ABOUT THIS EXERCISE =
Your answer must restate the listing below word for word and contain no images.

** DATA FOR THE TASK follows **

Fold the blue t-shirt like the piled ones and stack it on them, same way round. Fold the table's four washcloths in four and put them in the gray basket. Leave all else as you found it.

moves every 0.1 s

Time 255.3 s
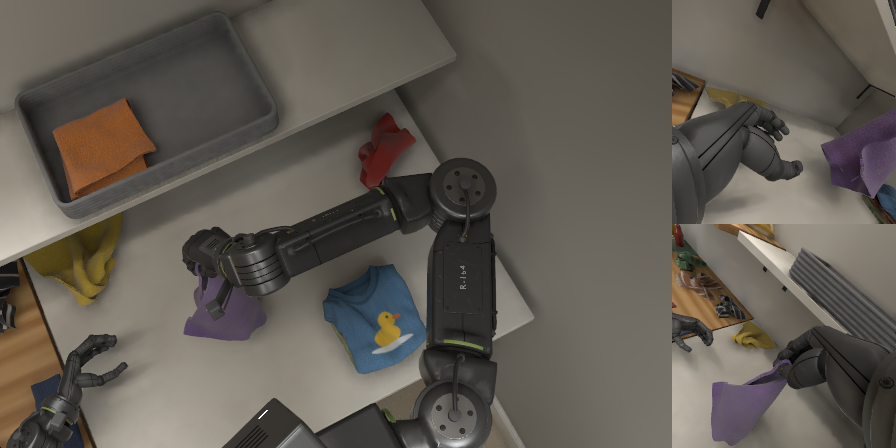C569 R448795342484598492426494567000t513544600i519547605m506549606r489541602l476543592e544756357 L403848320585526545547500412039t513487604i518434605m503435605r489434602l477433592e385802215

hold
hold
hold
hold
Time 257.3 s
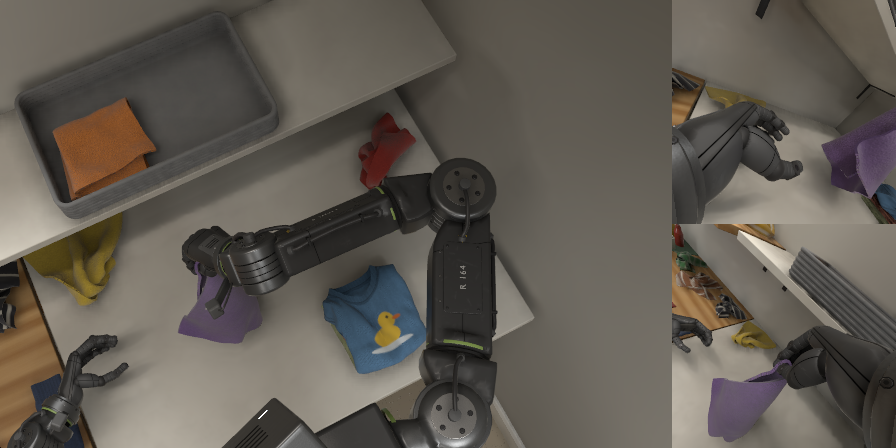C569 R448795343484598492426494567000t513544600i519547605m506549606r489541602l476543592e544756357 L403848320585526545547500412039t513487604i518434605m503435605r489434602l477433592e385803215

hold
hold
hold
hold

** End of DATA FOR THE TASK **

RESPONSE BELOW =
Fold the blue t-shirt like the piled ones and stack it on them, same way round. Fold the table's four washcloths in four and put them in the gray basket. Leave all else as you found it.

moves every 0.1 s

Time 255.3 s
C569 R448795342484598492426494567000t513544600i519547605m506549606r489541602l476543592e544756357 L403848320585526545547500412039t513487604i518434605m503435605r489434602l477433592e385802215

hold
hold
hold
hold
Time 257.3 s
C569 R448795343484598492426494567000t513544600i519547605m506549606r489541602l476543592e544756357 L403848320585526545547500412039t513487604i518434605m503435605r489434602l477433592e385803215

hold
hold
hold
hold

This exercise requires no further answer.